I know a lot of people personally and professionally, but I
have very few friends. Despite the
distance, I considered Dave a friend. Though
we were vastly different in many ways, and in most circumstances would not have
gotten to know each other, we did. He was at this core a good person. That’s
more than many more accomplished people can claim.

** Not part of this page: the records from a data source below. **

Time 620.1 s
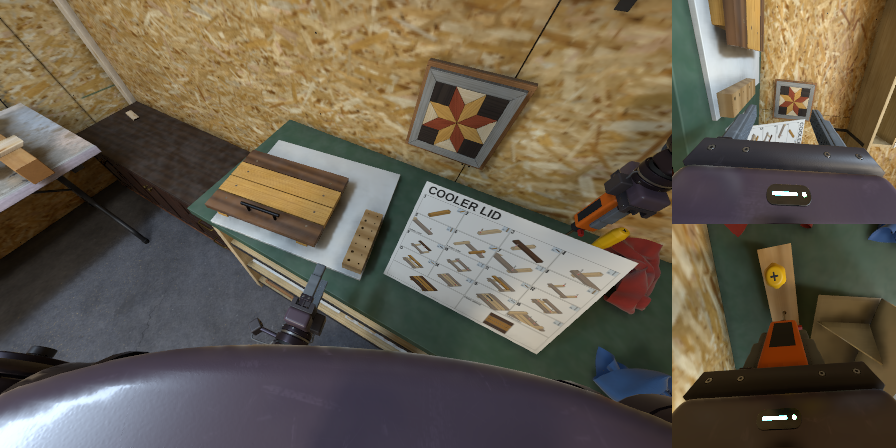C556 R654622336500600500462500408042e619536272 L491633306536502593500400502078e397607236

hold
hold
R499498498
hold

I especially remember one winter night when my daughter was
small and my wife called me in distress because her car had broken down on the
road. She got it off to the side, but was stuck several miles from home with
our young daughter and it was dark and cold. I called Dave. No question. He
showed up with his truck. I had the tow straps and we got that car safely to my
garage so I could fix it. When the
chips were down, he was the one person I called and he came through, like I
friends do.
Tonight I sit here typing this and wishing I had been a
better friend. Time and age accumulate
silently, like snow falling in the woods. I was busy with my life and all of
the other petty and mundane daily concerns that steal the time of day and cloud
our vision. There are lots of reasons to
put off that e-mail, or call, or visit, but life is short and there’s only one
shot. Tend to what’s important.
Dave, I wish you peace and rest and I pray to God that you
find the peace that was denied you in this life. And I promise, I’ll be down to visit. Too
late, I know, but better late than never. Goodbye friend.
1 comment:
Tim. I'm sorry to hear about your friend Dave.
I'll shall do my best to follow your advice to "Tend to what's important."